Tengo la suerte de ser vecino del chalet en el que vivió y pintó muchas de sus obras Joaquín Sorolla

Julio Llamazares

Tengo la suerte de ser vecino del chalet en el que vivió y pintó muchas de sus obras Joaquín Sorolla, un chalet que hoy es museo del pintor y en cuyo jardín me refugio a veces para leer el periódico o descansar un rato ajeno al ruido de la ciudad, que queda tras la tapia de ladrillo que lo envuelve.

Tanto la casa como el jardín aparecen en muchos de los cuadros de su dueño, el jardín sobre todo con esas luces que tan características son de su obra, pues Sorolla hizo del luminismo su estilo.
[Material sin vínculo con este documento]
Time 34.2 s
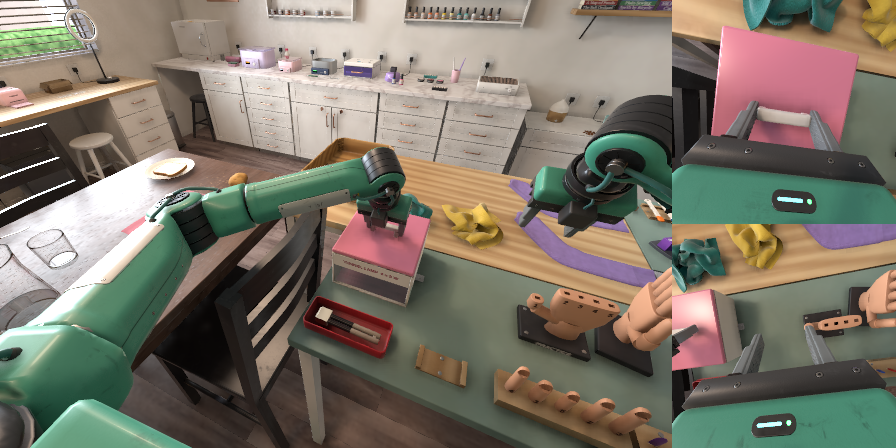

La exposición que la Fundación MAPFRE muestra estos días en Madrid muy cerca de la casa en la que vivió el pintor, pero acogiendo obras que este pintó en Nueva York durante su exitosa estancia en la ciudad de los rascacielos, corrobora esa obsesión suya por la luz que particularmente es lo que me interesa de su pintura.

¿Pero qué otra cosa es la pintura sino luz de la misma manera en que la literatura es tiempo? Quiero decir que el sueño de los pintores (y el de sus parientes pobres, los fotógrafos) es el de apresar la luz mientras que el de los escritores es el de detener el tiempo.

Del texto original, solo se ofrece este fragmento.